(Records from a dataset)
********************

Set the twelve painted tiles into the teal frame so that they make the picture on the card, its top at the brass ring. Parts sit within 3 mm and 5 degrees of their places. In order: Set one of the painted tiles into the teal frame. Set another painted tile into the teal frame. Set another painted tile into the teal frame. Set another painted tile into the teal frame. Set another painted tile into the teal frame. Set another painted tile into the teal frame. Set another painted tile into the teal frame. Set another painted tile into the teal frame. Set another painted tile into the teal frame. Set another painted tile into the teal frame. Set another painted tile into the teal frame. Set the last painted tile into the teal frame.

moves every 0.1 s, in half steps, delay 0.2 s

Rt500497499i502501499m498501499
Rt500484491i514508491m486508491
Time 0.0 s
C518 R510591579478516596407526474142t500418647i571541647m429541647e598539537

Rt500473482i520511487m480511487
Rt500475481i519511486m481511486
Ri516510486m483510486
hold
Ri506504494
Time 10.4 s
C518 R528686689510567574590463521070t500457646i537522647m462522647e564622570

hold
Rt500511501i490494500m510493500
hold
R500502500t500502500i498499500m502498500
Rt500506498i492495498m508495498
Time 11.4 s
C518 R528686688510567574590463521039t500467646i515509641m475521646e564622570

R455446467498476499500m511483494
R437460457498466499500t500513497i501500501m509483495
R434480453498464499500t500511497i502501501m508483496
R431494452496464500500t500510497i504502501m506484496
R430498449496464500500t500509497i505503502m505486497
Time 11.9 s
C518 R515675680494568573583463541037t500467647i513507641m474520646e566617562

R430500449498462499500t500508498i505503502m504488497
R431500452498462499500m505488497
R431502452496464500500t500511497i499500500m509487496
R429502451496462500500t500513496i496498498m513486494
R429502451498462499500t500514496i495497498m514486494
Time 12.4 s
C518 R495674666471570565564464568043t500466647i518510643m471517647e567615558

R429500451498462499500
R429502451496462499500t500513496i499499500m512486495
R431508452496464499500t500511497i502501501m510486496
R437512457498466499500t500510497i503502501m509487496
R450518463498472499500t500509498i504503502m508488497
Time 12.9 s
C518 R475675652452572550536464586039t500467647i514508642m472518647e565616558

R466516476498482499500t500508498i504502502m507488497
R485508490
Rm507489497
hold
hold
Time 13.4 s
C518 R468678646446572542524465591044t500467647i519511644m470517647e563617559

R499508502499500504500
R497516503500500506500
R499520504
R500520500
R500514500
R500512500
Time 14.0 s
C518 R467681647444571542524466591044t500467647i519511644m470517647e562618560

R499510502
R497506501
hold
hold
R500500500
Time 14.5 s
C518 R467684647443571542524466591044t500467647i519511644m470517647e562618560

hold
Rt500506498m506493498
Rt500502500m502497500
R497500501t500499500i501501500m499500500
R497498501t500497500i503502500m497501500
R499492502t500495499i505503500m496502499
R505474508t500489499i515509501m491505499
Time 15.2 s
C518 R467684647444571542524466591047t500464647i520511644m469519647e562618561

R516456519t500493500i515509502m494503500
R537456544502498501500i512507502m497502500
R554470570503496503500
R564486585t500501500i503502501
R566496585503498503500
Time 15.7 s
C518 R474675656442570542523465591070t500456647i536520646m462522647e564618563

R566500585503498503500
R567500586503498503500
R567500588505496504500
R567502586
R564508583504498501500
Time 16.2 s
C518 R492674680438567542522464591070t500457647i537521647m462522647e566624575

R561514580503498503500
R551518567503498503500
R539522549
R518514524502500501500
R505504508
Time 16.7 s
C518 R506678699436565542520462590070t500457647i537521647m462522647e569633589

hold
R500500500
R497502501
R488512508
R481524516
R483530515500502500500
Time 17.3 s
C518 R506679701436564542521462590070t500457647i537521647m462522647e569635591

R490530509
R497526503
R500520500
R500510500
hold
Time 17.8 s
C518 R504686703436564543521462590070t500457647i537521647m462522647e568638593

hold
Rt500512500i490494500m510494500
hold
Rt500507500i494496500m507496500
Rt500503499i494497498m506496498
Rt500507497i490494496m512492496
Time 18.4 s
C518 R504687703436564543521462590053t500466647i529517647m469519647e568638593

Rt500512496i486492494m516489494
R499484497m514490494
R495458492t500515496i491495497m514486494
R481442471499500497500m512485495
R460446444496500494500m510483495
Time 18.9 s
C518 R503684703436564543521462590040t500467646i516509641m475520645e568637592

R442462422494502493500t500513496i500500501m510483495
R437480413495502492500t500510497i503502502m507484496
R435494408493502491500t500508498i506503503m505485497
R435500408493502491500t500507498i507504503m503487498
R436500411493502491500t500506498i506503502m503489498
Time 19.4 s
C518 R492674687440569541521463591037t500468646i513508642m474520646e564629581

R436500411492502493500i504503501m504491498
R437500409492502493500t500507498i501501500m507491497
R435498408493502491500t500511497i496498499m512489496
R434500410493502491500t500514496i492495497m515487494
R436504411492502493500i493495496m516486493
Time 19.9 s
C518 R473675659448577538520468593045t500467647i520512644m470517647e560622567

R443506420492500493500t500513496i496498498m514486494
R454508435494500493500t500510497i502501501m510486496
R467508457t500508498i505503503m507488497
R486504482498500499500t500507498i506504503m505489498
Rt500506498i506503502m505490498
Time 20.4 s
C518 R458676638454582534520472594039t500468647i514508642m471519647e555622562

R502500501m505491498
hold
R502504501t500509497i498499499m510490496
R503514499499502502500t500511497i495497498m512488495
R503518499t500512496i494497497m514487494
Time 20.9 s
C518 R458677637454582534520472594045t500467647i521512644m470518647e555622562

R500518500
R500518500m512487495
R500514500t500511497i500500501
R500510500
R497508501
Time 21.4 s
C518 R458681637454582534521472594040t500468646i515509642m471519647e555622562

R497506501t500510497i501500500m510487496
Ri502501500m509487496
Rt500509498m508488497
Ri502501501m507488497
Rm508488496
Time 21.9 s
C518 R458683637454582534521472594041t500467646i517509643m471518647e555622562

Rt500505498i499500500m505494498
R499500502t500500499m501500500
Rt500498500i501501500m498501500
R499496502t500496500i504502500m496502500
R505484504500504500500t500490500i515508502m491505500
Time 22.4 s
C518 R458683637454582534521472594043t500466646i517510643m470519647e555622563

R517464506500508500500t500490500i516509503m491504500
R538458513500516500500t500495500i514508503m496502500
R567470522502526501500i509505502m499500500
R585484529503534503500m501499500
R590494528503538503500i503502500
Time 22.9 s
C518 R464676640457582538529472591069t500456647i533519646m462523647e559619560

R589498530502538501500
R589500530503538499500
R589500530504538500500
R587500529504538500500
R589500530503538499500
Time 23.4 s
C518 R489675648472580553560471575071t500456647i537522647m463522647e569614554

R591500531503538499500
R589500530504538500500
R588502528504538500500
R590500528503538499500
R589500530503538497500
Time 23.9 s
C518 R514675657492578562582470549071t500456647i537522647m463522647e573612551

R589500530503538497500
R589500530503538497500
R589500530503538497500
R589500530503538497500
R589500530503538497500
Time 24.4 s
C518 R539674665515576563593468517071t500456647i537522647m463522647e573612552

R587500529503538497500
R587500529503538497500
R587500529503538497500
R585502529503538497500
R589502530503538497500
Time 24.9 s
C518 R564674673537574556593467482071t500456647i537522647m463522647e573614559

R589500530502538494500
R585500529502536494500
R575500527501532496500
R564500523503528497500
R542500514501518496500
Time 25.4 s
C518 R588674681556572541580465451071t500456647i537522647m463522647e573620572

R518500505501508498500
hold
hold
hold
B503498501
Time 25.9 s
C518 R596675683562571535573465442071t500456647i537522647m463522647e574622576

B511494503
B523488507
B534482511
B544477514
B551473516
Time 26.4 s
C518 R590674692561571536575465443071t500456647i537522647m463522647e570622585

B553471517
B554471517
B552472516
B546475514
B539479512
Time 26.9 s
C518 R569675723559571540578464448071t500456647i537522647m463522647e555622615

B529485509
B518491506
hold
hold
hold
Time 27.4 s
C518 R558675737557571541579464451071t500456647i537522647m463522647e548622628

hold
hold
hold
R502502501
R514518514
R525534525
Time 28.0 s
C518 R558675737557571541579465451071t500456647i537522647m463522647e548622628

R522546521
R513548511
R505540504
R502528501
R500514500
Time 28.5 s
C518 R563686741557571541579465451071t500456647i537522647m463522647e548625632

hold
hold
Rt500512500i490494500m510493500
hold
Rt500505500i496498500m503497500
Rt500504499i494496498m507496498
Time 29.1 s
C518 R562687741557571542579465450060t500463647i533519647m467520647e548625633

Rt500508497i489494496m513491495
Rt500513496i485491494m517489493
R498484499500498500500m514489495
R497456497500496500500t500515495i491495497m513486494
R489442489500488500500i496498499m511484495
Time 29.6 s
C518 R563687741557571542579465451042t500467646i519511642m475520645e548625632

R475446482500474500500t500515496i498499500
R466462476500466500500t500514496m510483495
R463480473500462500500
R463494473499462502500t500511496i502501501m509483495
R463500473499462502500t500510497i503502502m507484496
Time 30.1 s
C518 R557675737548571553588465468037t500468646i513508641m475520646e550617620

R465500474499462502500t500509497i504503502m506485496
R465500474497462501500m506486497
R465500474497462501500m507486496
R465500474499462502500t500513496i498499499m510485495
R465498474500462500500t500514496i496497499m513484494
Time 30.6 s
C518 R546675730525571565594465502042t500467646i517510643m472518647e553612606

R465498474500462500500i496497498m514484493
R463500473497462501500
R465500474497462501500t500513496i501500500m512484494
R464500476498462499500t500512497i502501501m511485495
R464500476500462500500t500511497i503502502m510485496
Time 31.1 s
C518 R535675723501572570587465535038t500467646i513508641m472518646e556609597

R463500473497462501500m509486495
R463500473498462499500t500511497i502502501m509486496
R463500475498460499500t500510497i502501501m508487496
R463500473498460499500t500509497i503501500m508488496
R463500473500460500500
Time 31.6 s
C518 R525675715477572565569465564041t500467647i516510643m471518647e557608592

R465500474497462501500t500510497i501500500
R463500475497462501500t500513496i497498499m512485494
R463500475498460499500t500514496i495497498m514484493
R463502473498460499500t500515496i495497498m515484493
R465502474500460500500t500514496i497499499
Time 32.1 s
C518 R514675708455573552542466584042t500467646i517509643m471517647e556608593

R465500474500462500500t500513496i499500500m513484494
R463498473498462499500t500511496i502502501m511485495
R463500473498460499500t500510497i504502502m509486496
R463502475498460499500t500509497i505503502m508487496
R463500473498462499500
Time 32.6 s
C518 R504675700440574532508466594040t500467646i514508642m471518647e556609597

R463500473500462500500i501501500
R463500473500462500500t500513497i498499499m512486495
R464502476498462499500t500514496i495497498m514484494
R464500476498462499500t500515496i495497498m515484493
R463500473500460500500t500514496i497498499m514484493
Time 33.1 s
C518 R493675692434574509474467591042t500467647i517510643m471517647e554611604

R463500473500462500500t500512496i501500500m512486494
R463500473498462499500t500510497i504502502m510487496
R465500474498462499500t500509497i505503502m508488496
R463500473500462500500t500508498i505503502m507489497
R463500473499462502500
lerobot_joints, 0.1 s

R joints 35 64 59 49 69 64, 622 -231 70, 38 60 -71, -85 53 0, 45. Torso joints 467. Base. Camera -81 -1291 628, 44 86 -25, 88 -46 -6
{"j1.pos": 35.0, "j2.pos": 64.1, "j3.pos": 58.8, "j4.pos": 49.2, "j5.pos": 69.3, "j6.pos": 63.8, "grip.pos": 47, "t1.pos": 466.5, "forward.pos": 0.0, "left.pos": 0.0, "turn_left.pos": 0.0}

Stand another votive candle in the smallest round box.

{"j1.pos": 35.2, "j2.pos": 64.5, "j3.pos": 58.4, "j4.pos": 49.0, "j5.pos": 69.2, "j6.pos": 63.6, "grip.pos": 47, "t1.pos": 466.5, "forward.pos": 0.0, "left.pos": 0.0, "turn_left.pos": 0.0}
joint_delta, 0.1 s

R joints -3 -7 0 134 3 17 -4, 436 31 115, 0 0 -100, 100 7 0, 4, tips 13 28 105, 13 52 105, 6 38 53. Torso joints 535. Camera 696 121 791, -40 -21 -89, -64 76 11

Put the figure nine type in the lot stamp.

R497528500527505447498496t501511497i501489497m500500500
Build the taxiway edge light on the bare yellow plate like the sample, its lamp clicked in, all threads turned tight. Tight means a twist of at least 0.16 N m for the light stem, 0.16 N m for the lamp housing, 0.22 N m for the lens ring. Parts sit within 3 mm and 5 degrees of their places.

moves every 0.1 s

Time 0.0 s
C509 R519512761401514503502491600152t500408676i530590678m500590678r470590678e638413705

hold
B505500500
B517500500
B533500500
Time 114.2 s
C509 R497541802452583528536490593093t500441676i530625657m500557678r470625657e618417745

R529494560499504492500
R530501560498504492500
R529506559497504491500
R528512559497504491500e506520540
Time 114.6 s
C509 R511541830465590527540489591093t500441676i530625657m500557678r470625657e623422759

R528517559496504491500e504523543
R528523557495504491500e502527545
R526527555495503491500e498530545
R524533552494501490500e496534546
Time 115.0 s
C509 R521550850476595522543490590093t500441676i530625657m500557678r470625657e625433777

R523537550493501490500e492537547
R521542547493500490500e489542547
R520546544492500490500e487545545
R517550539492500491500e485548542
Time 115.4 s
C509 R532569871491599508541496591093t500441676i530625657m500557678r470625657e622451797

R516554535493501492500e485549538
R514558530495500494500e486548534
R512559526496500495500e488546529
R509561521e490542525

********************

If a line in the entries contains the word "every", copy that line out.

moves every 0.1 s, in half steps, delay 0.2 s
moves every 0.1 s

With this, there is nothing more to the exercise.